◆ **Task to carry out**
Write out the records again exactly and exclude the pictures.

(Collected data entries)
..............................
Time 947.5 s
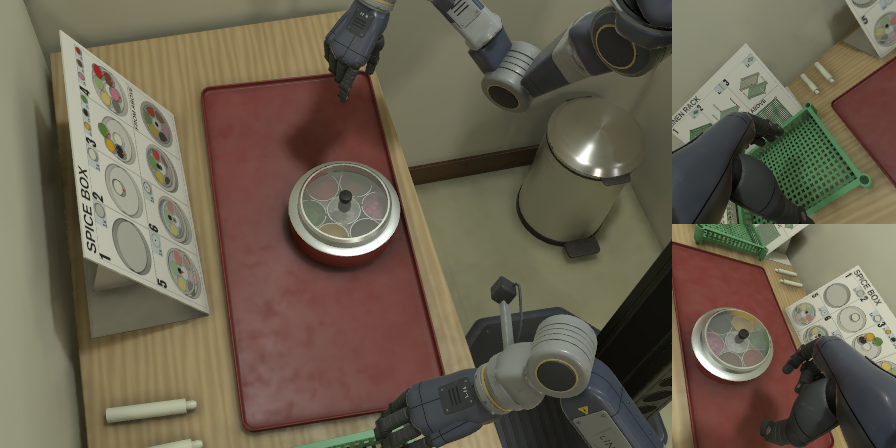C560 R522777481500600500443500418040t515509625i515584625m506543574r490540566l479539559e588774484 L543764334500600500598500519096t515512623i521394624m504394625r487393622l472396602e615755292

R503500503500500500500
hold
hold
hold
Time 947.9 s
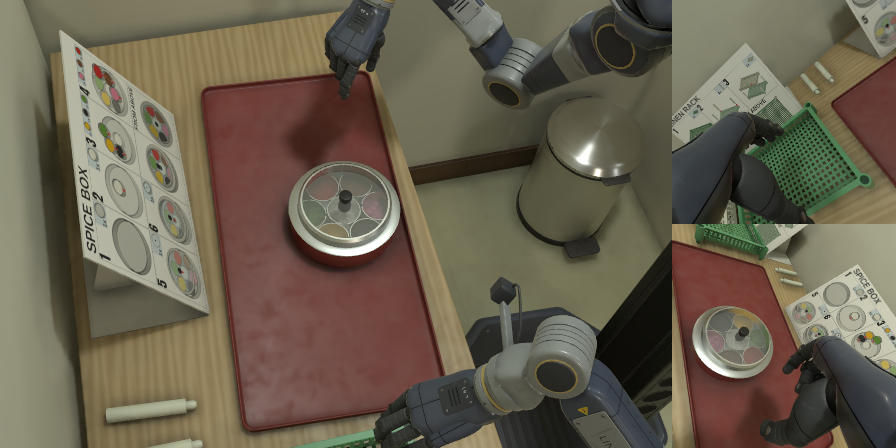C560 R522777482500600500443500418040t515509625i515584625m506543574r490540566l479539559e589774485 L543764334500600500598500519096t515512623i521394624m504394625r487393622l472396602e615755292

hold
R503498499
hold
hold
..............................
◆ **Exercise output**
Time 947.5 s
C560 R522777481500600500443500418040t515509625i515584625m506543574r490540566l479539559e588774484 L543764334500600500598500519096t515512623i521394624m504394625r487393622l472396602e615755292

R503500503500500500500
hold
hold
hold
Time 947.9 s
C560 R522777482500600500443500418040t515509625i515584625m506543574r490540566l479539559e589774485 L543764334500600500598500519096t515512623i521394624m504394625r487393622l472396602e615755292

hold
R503498499
hold
hold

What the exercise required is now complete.